Bongino addressed the case Monday night on “Hannity,” saying the stalled investigation leaves little choice but to consider outcomes that fall outside the traditional kidnapping playbook.

“The first possibility would be, obviously, it’s a kidnapping. That was an intended kidnapping for a ransom payment…” Bongino said.

“The second possibility would be this was just a crime that went awry. Someone was at the house, maybe it was a burglary, maybe something went bad, and you’ve got some bad actors committing another crime unrelated — in other words, requesting a ransom for something you didn’t do just to take advantage of a situation like this.”

Bongino said the third option may be the most uncomfortable of all: that Guthrie’s disappearance was not a kidnapping in the conventional sense, but the result of a medical emergency or non-criminal event that was later misunderstood or mischaracterized as something more sinister.

He stressed that investigators are being boxed in by what is missing rather than what has been found.

Bongino pointed to the absence of digital and forensic indicators that typically surface early in serious abduction cases, noting that when days pass without license plate hits, cellphone data, surveillance footage or DNA evidence, it suggests one of two things.

Either the perpetrators are unusually sophisticated, he said, or “the story you’ve been told, or you may have believed may not be the story.”

While Bongino declined to rank the three scenarios by likelihood, he said each remains viable given the lack of traction in the investigation so far.

He also referenced commentary from veteran FBI Special Agent Lance Leising, agreeing that legitimate ransom kidnappings usually follow a predictable pattern that has not materialized in Guthrie’s case.

Those cases, Bongino said, typically involve fast communication, direct demands and early proof of life.
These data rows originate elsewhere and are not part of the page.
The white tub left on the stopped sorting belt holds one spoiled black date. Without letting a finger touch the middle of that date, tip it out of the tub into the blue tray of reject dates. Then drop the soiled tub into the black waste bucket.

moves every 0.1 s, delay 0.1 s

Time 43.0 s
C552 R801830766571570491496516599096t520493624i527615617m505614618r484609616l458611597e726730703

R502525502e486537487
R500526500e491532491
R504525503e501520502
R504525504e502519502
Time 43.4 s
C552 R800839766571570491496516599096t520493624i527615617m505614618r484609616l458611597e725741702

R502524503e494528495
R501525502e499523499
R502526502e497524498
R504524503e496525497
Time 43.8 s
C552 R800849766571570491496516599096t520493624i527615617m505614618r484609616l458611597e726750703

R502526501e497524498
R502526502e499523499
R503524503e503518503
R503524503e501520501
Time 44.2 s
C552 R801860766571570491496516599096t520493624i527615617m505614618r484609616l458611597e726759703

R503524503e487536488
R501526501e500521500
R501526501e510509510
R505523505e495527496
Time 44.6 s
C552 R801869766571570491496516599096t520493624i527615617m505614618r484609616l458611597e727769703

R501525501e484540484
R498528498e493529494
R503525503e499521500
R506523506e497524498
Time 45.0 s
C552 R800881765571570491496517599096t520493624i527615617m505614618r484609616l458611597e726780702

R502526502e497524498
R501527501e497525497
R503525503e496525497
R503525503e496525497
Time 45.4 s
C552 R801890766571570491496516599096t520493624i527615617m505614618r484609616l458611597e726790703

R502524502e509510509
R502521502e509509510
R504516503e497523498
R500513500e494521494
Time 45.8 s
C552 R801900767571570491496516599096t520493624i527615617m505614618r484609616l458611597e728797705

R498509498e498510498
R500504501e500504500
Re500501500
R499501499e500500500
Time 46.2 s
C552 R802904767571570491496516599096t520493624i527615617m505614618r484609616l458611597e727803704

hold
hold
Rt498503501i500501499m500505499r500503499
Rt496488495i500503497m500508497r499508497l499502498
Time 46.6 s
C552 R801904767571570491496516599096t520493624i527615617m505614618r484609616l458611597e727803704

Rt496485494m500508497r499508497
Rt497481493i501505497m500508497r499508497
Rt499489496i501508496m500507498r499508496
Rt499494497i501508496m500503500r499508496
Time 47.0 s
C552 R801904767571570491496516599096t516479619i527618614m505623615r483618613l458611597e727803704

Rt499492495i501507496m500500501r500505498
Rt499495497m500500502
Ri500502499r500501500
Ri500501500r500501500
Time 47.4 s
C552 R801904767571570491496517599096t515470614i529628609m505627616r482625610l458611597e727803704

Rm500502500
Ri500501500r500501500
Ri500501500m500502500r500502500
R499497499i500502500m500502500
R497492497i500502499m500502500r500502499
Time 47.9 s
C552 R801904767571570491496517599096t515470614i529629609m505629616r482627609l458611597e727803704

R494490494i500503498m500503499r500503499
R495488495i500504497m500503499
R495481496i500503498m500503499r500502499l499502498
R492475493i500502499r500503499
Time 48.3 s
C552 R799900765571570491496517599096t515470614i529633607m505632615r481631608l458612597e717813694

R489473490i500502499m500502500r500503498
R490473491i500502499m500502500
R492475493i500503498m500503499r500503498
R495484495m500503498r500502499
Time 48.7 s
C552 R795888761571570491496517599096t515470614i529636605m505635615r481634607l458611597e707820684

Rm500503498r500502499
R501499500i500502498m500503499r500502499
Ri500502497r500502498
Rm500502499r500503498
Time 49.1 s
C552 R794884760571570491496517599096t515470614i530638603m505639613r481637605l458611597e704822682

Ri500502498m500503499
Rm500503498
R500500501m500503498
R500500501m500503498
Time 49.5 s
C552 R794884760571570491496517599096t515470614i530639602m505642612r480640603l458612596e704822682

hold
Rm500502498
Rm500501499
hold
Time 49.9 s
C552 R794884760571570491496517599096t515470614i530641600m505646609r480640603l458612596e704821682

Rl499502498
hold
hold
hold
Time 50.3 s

None of those markers have been clearly established here.

“At this point, I think we have to consider everything outside the box, because whatever is inside the box is not really panning out right now,” Bongino said.

Nancy Guthrie, the mother of NBC “Today” co-host Savannah Guthrie, disappeared from her Arizona home earlier this month. Authorities have confirmed suspicious circumstances at the residence, and the case has drawn national attention as multiple agencies, including the FBI, joined the search.

As the investigation intensified, Savannah Guthrie released an emotional public plea, describing the situation as an “hour of desperation” while urging anyone with information to come forward.

Law enforcement has been investigating an alleged ransom note tied to the disappearance, though officials have not publicly authenticated it. A deadline referenced in that note passed Monday night without any proof of life or resolution, further deepening concern around the case.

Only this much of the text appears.